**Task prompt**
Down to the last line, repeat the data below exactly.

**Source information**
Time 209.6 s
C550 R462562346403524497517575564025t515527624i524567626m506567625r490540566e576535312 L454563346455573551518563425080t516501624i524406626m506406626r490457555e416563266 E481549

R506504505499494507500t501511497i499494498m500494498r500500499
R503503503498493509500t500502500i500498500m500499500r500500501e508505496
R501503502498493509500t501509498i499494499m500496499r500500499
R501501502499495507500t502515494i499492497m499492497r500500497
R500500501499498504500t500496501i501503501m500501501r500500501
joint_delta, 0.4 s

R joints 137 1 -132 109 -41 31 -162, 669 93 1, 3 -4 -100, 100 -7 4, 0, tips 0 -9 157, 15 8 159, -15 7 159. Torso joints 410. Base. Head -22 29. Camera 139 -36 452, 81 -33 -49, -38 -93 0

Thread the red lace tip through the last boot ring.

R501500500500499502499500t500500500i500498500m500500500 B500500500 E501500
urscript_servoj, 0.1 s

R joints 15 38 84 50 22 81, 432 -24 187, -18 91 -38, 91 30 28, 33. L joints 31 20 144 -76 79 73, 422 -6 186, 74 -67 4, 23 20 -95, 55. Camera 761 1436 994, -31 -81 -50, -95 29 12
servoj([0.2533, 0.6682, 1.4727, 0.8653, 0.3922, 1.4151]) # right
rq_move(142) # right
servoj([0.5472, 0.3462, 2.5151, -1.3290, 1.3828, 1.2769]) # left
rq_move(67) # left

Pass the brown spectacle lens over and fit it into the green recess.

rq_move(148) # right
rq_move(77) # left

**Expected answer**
Time 209.6 s
C550 R462562346403524497517575564025t515527624i524567626m506567625r490540566e576535312 L454563346455573551518563425080t516501624i524406626m506406626r490457555e416563266 E481549

R506504505499494507500t501511497i499494498m500494498r500500499
R503503503498493509500t500502500i500498500m500499500r500500501e508505496
R501503502498493509500t501509498i499494499m500496499r500500499
R501501502499495507500t502515494i499492497m499492497r500500497
R500500501499498504500t500496501i501503501m500501501r500500501
joint_delta, 0.4 s

R joints 137 1 -132 109 -41 31 -162, 669 93 1, 3 -4 -100, 100 -7 4, 0, tips 0 -9 157, 15 8 159, -15 7 159. Torso joints 410. Base. Head -22 29. Camera 139 -36 452, 81 -33 -49, -38 -93 0

Thread the red lace tip through the last boot ring.

R501500500500499502499500t500500500i500498500m500500500 B500500500 E501500
urscript_servoj, 0.1 s

R joints 15 38 84 50 22 81, 432 -24 187, -18 91 -38, 91 30 28, 33. L joints 31 20 144 -76 79 73, 422 -6 186, 74 -67 4, 23 20 -95, 55. Camera 761 1436 994, -31 -81 -50, -95 29 12
servoj([0.2533, 0.6682, 1.4727, 0.8653, 0.3922, 1.4151]) # right
rq_move(142) # right
servoj([0.5472, 0.3462, 2.5151, -1.3290, 1.3828, 1.2769]) # left
rq_move(67) # left

Pass the brown spectacle lens over and fit it into the green recess.

rq_move(148) # right
rq_move(77) # left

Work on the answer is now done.